The Bard is in the Player's Handbook (PHB) for Advanced Dungeons & Dragons 1st Edition (AD&D1e), but it is not the class that any other edition presents. You'll find it on p. 117; it's Appendix II, and explicitly marked as optional if it is allowed at all.
You cannot enter play with a brand-new 1st level character as a Bard. You have to go through two other classes first before you can qualify to become a Bard, and both of those classes as well as the final qualifications. Those classes are Fighter and Thief, two classes with nigh-antithetical ethos despite a certain synergy to their skillsets, which then must trained by a Druid before achieving 1st level as a Bard.
That's a lot of play time just to pick up a lute and be a pansy git. Therefore, we can conclude that this Bard is not.
As with the Druid, this version of the Bard takes its inspiration from the Celts as known in the 1970s; the lengthy qualification track is meant to mirror the profession career track of a Bard in an abstract and playable form.
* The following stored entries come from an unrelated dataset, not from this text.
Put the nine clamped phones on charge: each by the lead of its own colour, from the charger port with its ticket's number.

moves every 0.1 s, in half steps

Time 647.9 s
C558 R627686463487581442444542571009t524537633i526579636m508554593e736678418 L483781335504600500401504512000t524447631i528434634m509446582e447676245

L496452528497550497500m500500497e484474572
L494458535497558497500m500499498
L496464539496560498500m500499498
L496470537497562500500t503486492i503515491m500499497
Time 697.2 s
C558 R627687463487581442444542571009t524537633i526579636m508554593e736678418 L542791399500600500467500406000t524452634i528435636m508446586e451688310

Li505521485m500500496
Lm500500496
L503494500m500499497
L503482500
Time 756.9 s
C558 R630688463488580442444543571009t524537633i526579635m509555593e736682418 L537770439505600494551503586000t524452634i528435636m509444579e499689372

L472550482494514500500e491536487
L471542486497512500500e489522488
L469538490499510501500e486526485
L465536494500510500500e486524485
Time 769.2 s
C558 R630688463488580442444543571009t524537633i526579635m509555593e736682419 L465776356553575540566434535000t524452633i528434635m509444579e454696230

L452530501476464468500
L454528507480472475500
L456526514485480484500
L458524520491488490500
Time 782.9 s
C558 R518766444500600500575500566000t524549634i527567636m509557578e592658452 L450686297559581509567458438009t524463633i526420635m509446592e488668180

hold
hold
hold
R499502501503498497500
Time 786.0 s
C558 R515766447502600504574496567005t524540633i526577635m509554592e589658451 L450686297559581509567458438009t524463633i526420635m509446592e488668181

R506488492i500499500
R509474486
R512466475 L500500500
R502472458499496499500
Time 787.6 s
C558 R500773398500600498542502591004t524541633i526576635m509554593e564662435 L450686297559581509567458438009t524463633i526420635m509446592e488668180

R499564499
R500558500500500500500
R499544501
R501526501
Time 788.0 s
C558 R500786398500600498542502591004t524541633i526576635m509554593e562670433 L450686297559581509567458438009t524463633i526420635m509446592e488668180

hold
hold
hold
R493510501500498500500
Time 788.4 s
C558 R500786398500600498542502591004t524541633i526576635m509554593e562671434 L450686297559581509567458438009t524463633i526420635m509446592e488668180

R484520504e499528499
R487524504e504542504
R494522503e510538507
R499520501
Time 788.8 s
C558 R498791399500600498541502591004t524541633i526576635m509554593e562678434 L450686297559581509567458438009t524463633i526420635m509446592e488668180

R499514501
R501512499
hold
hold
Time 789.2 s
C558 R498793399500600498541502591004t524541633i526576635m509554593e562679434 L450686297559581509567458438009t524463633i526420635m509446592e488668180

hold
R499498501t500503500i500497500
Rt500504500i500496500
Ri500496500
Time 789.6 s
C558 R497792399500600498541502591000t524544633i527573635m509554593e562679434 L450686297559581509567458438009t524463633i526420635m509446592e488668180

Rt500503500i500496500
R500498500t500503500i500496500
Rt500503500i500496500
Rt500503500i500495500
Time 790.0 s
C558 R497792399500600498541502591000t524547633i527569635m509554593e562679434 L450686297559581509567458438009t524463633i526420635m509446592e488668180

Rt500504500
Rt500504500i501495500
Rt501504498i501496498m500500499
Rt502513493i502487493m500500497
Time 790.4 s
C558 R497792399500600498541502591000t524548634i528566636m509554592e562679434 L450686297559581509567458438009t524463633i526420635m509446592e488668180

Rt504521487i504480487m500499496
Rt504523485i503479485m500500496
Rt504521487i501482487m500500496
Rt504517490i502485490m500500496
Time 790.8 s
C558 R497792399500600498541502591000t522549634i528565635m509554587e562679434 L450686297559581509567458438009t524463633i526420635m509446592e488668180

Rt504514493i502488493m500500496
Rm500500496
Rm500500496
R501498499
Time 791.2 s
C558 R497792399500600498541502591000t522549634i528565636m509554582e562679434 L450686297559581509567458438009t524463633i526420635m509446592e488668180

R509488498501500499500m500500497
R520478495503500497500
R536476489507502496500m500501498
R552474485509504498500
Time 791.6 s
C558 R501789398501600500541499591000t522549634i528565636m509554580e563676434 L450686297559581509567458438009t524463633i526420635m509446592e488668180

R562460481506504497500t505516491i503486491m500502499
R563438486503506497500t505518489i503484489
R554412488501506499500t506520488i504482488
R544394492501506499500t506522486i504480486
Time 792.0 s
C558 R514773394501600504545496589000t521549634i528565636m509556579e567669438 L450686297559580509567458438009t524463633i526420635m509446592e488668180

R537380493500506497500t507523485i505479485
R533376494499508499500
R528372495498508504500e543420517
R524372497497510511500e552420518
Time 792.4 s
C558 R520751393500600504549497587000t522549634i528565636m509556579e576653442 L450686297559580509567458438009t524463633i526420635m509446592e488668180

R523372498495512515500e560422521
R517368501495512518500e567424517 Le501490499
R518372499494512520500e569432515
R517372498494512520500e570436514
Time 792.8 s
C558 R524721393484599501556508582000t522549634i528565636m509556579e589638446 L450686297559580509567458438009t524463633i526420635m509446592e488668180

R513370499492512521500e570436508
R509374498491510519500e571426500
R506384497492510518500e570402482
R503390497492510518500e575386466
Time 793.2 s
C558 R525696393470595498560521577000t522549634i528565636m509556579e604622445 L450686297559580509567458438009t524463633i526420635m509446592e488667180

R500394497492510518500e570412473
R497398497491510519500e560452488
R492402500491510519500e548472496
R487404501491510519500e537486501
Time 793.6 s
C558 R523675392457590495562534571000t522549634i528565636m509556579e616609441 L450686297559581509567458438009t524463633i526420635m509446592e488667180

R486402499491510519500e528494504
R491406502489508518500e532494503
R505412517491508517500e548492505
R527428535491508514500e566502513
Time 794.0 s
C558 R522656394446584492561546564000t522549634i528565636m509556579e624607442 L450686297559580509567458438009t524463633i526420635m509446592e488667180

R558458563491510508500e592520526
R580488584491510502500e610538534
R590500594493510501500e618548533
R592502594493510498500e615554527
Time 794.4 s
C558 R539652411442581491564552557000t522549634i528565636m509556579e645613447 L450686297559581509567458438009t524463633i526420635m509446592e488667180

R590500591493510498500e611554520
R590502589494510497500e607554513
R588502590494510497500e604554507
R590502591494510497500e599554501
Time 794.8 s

Take a man who began as a burgeoning warlord, who then became a skilled thief or spy and maybe a gang-leader, before kneeling before the Hierophants to achieve initiation in the Bardic Schools- and make no mistake, that is what that final step with the Druids is about.
Force, Guile, Wisdom synergized into a cohesive whole. That is the Bard- and seen by this perspective it is no surprise that The Forgotten Realms' most notorious not-so-secret society (The Harpers) were full of them and as such were so believable in being so effective.